My best theory on that is that one install run writes EFI to one disk (embedding the UUID), then a subsequent install run writes to the other disk (embedding the new UUID), leaving you with two EFI partitions for the hardware to "pick" to boot from, differing in the UUID they are looking for.

Trying to summarize the problem:

• We know that the debian installer doesn't copy the EFI partition on all the disks in a sw raid setup. We have opened T376949, since so far the only issue that we had arose from disk failures (so the disk with the EFI partition populated breaks, and the other one can't boot).
• I checked dse-k8s-worker1014, that runs with raid1-2dev-efi.cfg, but the non-mounted EFI partition on the other disk is not populated. So an-launcher1002 (mentioned above) has been probably done manually by someone.
• I checked with Matthew and this issue is not always reproducible, sometimes it happens, sometimes things go fine.

I was also interested by:

The problem being that the mduuid is from a previous install. Alternatively, if you've wiped enough disks correctly (the key thing being to make sure that first partition of the two SSDs gets blanked) then after the first install, the system will attempt to boot from disk, fail, and boot back into the installer - and then succeed after that.

This seems to me a special case of the main one reported, since the wipe seems to lead to cleaner boot failure and triggers another PXE install. Shouldn't we have seen this issue more broadly across our fleet? It doesn't seem to be specific to some hosts, unless the disk controller of the swift hosts models plays a role during boot.

Mentioned in SAL (#wikimedia-operations) [2025-10-08T15:16:57Z] <elukey> reboot ms-be1088 as a test for T404356

I checked ms-be1088's boot properties and the disk boot option is debian(SATA,Port:0), that IIUC is being set by the Debian installer. It would be interesting to inspect this value when the issue occurs, to understand if it changed or not.

Matthew told me that ms-be2078 can be used for testing the reimage with UEFI, it is a Dell node with Legacy settings (so it needs to be reprovisioned, and its partman recipe needs to be updated).
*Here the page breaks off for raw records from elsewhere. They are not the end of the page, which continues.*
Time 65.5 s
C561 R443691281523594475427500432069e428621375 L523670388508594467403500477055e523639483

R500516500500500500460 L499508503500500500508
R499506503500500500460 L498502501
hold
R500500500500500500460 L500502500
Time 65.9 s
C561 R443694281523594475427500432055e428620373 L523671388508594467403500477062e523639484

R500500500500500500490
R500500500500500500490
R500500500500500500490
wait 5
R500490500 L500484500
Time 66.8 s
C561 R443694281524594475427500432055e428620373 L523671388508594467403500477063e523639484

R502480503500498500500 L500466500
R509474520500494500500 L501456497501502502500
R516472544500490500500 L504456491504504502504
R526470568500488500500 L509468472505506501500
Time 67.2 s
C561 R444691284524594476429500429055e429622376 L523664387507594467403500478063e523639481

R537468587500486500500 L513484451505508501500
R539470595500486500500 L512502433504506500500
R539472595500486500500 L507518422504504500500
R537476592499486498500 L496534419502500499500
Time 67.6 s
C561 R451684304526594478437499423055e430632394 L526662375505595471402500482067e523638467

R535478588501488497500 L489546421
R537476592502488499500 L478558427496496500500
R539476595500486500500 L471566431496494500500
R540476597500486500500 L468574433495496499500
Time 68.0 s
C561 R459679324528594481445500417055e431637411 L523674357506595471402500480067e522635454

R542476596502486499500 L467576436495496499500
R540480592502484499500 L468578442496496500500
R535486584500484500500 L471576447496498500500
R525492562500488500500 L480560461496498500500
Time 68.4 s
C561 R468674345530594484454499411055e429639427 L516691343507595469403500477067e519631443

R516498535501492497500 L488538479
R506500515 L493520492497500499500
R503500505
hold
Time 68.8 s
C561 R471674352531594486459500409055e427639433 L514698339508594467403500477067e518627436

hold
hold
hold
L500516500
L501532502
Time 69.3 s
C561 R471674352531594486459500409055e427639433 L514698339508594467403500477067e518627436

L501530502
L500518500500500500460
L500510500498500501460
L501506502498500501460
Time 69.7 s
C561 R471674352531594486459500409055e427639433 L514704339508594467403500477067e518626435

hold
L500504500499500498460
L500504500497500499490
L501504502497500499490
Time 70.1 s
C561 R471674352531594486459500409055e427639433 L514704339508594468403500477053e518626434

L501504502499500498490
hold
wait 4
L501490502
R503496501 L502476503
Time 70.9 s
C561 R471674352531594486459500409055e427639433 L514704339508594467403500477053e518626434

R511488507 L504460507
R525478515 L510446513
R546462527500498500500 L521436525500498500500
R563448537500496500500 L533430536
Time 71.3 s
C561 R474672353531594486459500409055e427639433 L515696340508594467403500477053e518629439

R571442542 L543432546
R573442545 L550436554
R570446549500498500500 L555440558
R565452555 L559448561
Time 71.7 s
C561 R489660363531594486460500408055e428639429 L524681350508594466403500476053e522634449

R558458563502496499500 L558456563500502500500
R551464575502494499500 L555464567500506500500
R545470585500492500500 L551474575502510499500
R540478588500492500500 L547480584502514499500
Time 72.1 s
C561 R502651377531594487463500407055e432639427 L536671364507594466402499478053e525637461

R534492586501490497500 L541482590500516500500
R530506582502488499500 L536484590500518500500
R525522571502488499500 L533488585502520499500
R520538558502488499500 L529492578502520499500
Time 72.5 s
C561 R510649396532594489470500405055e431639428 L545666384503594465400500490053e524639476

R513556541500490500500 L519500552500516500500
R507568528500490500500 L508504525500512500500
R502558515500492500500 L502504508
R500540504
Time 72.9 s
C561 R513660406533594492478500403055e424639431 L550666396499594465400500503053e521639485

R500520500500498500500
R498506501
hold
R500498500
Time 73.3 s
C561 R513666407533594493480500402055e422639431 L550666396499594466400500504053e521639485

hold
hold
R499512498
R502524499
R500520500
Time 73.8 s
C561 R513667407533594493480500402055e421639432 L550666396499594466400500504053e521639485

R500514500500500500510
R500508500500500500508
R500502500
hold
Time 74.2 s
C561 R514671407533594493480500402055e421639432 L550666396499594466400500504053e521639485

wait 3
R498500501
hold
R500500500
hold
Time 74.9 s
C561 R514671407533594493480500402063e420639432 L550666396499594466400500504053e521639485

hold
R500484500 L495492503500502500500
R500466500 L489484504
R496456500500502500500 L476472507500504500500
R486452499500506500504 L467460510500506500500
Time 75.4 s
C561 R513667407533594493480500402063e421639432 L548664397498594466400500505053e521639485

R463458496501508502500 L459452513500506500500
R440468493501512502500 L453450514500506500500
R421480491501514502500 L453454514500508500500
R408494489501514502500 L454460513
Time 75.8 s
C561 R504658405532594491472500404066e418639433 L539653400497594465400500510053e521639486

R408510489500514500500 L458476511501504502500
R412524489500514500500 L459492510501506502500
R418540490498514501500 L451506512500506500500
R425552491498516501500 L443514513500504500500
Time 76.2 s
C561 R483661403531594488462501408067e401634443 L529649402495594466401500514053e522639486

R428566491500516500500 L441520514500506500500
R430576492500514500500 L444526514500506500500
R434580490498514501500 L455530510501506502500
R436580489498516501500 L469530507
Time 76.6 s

Change #1194880 had a related patch set uploaded (by Elukey; author: Elukey):

[operations/puppet@production] preseed: set ms-be2078 for UEFI

https://gerrit.wikimedia.org/r/1194880

Change #1194880 merged by Elukey:

[operations/puppet@production] preseed: set ms-be2078 for UEFI

https://gerrit.wikimedia.org/r/1194880

Tests on ms-be2078 are blocked by T406964 :(

While checking the BIOS/etc.. settings for ms-be2078 (Dell), I noticed that in the config util of the RAID controller there was a specific mention of what disk is marked as boot device (serial port combination), meanwhile I didn't find the same thing on ms-be1088 (Supermicro). I tried to look for T371400#10279452, I found a SAS 3816 config utility but I didn't manage to get into the same level of details, so there may be something that I am missing.

The next step is to test multiple reimages on ms-be2078 and see if we can repro, I have the feeling that what Matthew reported is a Supermicro-specific problem.